# Fast Serializing and Deserializing for Python.
`escode` is a very fast binary serialize/deserialize module for Python. It is written as a Python C-Extension and operates on most portable types. It is designed to be fast, generate small encoding sizes, and have a version that is indexable/sortable. This last part is the primary motivation for `escode` since most data retrieval happens via indexed range queries.
### Performance
Below is the space and time performance of `escode` as compared to other major encodings. It was generally faster, and produced sizes comparable to dense formats like `cbor` or `msgpack`. The code used can be found in the [benchmark](https://github.com/awable/escode/tree/master/benchmark) directory.
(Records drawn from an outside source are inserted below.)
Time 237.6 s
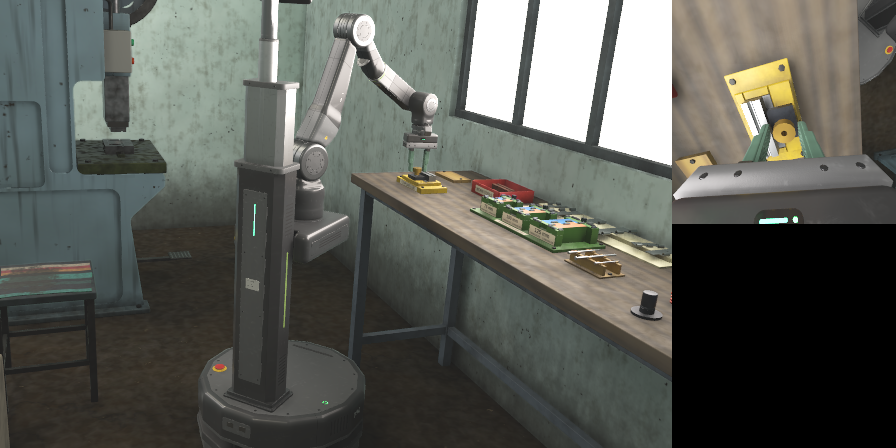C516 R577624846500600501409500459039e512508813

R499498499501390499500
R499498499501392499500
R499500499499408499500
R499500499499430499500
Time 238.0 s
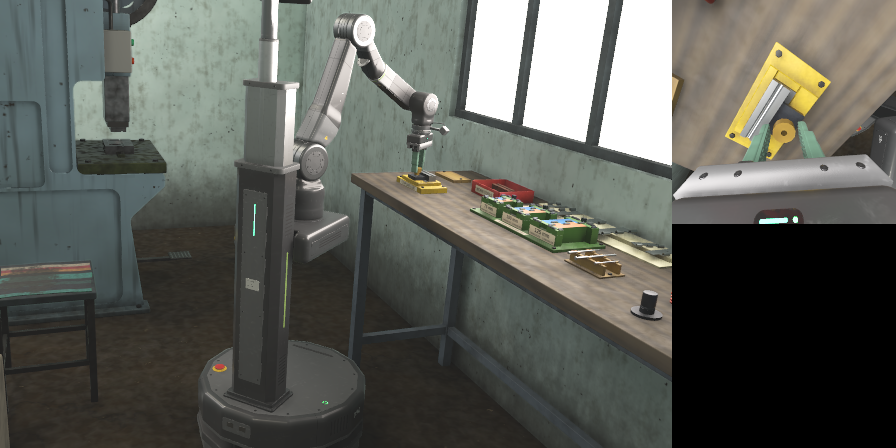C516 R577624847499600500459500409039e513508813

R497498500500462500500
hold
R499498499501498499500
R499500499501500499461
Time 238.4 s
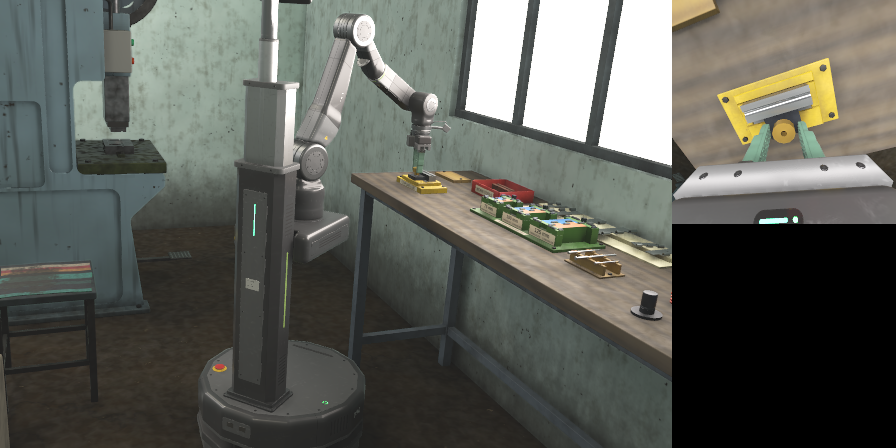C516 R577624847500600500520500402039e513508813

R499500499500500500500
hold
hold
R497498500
Method | Encode (μs) | xFaster | Decode (μs) | xFaster | Size | xSmaller
--- | --- | --- | --- | --- | --- | ---
escode | 981 | 1.00 | 2411 | 1.00 | 185 | 1.00
pickle | 1723 | 1.76 | 2697 | 1.12 | 233 | 1.26
json | 5185 | 5.28 | 7685 | 3.19 | 338 | 1.82
cbor | 1534 | 1.56 | 2456 | 1.02 | 180 | 0.97
ujson | 2017 | 2.06 | 3687 | 1.53 | 330 | 1.78
msgpack | 1329 | 1.36 | 3086 | 1.28 | 179 | 0.97
### Installation
```shell
# Requires gcc and python-dev
# Requires Python2.7+ or Python3+
pip install escode
```
### Usage
```python
import escode
data = {"id": <id>, "name":"James Maddison", ...}
blob = escode.encode(data)
db.put(<id>, blob)
...
dbdata = escode.decode(db.get(<id>))
assert dbdata == data
```
Most data retrieval for data happens via range queries which operates on data attributes. `escode.encode_index` produces an encoding that matches the sort order of the input. i.e.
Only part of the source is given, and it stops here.